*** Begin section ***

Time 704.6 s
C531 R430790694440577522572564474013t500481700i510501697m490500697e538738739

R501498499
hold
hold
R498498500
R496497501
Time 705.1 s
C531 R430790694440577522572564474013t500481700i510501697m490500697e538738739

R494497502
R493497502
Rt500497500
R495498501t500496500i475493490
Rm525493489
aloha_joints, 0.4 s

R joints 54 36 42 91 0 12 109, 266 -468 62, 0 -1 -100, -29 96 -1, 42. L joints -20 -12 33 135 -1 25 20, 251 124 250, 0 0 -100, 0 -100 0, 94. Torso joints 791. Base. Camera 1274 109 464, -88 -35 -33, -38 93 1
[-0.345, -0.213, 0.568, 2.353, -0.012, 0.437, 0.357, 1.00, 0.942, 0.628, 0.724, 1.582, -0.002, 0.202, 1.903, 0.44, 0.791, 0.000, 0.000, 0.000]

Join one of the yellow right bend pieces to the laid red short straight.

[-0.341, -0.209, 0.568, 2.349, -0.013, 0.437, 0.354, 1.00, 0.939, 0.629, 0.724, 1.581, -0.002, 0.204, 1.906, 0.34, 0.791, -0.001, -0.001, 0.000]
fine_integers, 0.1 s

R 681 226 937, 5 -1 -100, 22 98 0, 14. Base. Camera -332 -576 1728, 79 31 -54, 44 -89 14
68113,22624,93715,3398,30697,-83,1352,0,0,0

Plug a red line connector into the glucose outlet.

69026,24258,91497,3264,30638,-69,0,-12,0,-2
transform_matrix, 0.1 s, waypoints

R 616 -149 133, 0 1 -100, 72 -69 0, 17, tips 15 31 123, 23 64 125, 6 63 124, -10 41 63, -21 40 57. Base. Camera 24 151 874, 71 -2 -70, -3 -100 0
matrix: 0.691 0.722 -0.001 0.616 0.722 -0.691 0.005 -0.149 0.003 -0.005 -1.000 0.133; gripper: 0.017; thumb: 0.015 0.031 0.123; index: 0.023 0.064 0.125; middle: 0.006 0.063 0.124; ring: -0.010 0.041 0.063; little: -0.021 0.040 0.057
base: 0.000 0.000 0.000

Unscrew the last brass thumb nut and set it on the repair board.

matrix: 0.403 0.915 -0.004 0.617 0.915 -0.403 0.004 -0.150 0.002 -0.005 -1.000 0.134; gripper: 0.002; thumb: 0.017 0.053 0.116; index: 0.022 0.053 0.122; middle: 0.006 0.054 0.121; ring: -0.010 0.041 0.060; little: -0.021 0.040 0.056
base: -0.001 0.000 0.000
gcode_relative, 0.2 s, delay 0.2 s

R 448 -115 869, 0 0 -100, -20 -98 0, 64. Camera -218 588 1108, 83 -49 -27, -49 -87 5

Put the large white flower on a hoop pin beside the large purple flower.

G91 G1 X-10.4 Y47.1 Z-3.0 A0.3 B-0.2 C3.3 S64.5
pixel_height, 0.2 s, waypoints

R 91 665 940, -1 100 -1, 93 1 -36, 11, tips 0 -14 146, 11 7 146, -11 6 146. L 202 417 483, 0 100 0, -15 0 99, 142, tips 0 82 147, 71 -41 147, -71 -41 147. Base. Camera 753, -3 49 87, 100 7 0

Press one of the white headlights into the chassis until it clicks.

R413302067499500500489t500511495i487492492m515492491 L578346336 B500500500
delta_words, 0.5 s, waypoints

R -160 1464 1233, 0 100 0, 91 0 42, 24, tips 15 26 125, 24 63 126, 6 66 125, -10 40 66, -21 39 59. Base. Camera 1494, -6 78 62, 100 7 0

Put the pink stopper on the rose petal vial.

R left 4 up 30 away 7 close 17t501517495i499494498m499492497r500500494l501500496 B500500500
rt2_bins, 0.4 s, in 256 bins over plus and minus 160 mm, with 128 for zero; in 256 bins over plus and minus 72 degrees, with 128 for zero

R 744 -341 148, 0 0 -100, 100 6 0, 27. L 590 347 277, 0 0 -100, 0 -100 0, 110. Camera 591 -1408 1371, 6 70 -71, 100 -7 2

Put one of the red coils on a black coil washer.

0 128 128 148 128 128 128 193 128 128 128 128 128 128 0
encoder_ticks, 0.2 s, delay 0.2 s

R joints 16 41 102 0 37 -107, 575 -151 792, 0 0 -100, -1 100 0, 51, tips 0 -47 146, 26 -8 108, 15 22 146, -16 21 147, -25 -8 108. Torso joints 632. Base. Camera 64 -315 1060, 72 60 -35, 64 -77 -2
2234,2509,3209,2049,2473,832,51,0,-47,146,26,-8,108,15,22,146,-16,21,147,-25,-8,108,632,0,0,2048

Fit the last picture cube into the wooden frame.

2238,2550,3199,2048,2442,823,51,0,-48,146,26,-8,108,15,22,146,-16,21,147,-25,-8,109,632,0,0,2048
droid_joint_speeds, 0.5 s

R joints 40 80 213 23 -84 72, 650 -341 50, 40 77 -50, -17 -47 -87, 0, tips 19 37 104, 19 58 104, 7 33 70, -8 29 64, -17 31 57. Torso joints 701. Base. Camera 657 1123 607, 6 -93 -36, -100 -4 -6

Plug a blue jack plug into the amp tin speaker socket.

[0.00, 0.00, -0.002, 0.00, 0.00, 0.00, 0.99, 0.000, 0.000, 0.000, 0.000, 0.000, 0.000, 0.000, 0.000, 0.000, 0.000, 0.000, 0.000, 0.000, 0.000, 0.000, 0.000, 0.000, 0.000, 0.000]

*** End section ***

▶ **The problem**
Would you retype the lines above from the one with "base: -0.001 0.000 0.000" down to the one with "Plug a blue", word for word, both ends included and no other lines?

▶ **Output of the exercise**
base: -0.001 0.000 0.000
gcode_relative, 0.2 s, delay 0.2 s

R 448 -115 869, 0 0 -100, -20 -98 0, 64. Camera -218 588 1108, 83 -49 -27, -49 -87 5

Put the large white flower on a hoop pin beside the large purple flower.

G91 G1 X-10.4 Y47.1 Z-3.0 A0.3 B-0.2 C3.3 S64.5
pixel_height, 0.2 s, waypoints

R 91 665 940, -1 100 -1, 93 1 -36, 11, tips 0 -14 146, 11 7 146, -11 6 146. L 202 417 483, 0 100 0, -15 0 99, 142, tips 0 82 147, 71 -41 147, -71 -41 147. Base. Camera 753, -3 49 87, 100 7 0

Press one of the white headlights into the chassis until it clicks.

R413302067499500500489t500511495i487492492m515492491 L578346336 B500500500
delta_words, 0.5 s, waypoints

R -160 1464 1233, 0 100 0, 91 0 42, 24, tips 15 26 125, 24 63 126, 6 66 125, -10 40 66, -21 39 59. Base. Camera 1494, -6 78 62, 100 7 0

Put the pink stopper on the rose petal vial.

R left 4 up 30 away 7 close 17t501517495i499494498m499492497r500500494l501500496 B500500500
rt2_bins, 0.4 s, in 256 bins over plus and minus 160 mm, with 128 for zero; in 256 bins over plus and minus 72 degrees, with 128 for zero

R 744 -341 148, 0 0 -100, 100 6 0, 27. L 590 347 277, 0 0 -100, 0 -100 0, 110. Camera 591 -1408 1371, 6 70 -71, 100 -7 2

Put one of the red coils on a black coil washer.

0 128 128 148 128 128 128 193 128 128 128 128 128 128 0
encoder_ticks, 0.2 s, delay 0.2 s

R joints 16 41 102 0 37 -107, 575 -151 792, 0 0 -100, -1 100 0, 51, tips 0 -47 146, 26 -8 108, 15 22 146, -16 21 147, -25 -8 108. Torso joints 632. Base. Camera 64 -315 1060, 72 60 -35, 64 -77 -2
2234,2509,3209,2049,2473,832,51,0,-47,146,26,-8,108,15,22,146,-16,21,147,-25,-8,108,632,0,0,2048

Fit the last picture cube into the wooden frame.

2238,2550,3199,2048,2442,823,51,0,-48,146,26,-8,108,15,22,146,-16,21,147,-25,-8,109,632,0,0,2048
droid_joint_speeds, 0.5 s

R joints 40 80 213 23 -84 72, 650 -341 50, 40 77 -50, -17 -47 -87, 0, tips 19 37 104, 19 58 104, 7 33 70, -8 29 64, -17 31 57. Torso joints 701. Base. Camera 657 1123 607, 6 -93 -36, -100 -4 -6

Plug a blue jack plug into the amp tin speaker socket.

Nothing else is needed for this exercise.